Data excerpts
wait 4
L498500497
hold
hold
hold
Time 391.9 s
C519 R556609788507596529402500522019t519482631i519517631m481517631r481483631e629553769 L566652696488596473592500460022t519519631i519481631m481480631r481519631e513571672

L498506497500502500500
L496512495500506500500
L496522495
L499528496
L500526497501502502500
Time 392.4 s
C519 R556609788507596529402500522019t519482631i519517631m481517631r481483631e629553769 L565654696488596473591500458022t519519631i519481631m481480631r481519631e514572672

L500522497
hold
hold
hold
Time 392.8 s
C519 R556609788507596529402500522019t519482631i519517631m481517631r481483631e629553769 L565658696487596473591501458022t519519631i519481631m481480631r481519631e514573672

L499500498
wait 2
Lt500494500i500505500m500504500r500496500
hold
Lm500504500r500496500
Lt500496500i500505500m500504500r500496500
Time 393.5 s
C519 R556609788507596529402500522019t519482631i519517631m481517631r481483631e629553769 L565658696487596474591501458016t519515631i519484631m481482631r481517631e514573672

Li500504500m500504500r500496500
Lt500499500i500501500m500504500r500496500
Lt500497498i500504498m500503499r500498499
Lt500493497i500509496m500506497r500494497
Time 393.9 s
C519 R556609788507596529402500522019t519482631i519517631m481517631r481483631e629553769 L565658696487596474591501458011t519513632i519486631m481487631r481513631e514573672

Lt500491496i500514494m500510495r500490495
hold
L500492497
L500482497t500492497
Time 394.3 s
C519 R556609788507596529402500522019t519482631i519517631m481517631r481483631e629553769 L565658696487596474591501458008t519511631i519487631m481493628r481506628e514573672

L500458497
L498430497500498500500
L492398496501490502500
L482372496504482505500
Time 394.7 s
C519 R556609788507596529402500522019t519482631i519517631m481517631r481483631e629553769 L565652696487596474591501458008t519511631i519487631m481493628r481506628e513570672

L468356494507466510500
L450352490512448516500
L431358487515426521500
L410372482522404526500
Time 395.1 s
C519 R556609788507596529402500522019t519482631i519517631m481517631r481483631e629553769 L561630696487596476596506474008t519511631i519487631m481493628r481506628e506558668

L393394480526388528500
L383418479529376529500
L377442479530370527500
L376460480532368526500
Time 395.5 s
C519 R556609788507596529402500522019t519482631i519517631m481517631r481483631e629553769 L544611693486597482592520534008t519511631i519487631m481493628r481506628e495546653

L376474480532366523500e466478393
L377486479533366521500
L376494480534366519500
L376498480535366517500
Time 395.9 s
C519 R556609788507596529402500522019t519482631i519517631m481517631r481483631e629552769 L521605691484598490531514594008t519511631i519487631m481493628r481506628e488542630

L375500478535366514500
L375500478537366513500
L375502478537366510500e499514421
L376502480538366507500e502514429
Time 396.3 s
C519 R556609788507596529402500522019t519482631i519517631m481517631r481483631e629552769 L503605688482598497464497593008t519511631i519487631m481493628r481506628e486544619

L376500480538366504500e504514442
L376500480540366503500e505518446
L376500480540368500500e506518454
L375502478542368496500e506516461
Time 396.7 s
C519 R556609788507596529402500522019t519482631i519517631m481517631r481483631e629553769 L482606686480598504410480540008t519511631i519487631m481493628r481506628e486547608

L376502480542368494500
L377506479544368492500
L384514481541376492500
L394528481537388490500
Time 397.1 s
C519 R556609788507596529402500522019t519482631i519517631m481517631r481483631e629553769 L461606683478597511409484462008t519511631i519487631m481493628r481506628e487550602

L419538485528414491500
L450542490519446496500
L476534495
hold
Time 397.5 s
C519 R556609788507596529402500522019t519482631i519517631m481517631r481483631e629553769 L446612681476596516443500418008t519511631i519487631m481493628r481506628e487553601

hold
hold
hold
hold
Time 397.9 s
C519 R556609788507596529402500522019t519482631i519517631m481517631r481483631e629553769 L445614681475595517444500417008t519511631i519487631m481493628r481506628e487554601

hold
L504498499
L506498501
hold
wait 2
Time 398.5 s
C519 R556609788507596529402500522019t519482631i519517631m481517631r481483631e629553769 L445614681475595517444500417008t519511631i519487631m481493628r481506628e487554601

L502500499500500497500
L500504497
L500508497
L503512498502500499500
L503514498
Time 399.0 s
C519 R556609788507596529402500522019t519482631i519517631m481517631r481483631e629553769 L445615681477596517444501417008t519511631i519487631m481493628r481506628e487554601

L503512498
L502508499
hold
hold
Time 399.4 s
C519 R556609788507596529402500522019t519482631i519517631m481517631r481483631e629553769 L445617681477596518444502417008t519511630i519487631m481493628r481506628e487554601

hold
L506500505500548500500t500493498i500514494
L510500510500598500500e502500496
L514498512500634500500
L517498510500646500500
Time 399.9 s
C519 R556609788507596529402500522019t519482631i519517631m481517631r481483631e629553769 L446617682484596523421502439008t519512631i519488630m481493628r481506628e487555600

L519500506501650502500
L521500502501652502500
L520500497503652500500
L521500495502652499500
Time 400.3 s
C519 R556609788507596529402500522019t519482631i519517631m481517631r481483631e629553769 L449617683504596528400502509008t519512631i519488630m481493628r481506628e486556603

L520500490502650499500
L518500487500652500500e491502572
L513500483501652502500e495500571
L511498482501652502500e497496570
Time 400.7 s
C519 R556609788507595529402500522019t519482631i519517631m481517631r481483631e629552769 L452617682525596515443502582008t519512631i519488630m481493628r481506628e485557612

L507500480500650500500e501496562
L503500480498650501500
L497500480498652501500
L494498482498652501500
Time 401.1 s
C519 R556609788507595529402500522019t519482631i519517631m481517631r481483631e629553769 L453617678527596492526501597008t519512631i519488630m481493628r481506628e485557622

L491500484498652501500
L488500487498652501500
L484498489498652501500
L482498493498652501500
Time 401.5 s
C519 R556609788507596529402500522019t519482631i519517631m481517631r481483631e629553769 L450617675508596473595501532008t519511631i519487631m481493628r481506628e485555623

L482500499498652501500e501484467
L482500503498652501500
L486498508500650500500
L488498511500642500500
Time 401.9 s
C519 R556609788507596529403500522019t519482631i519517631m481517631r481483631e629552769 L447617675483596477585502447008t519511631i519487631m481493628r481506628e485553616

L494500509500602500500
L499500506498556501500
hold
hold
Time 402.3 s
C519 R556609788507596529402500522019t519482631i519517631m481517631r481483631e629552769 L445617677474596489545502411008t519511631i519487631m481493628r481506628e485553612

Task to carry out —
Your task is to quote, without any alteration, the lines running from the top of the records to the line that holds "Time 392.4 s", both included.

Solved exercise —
wait 4
L498500497
hold
hold
hold
Time 391.9 s
C519 R556609788507596529402500522019t519482631i519517631m481517631r481483631e629553769 L566652696488596473592500460022t519519631i519481631m481480631r481519631e513571672

L498506497500502500500
L496512495500506500500
L496522495
L499528496
L500526497501502502500
Time 392.4 s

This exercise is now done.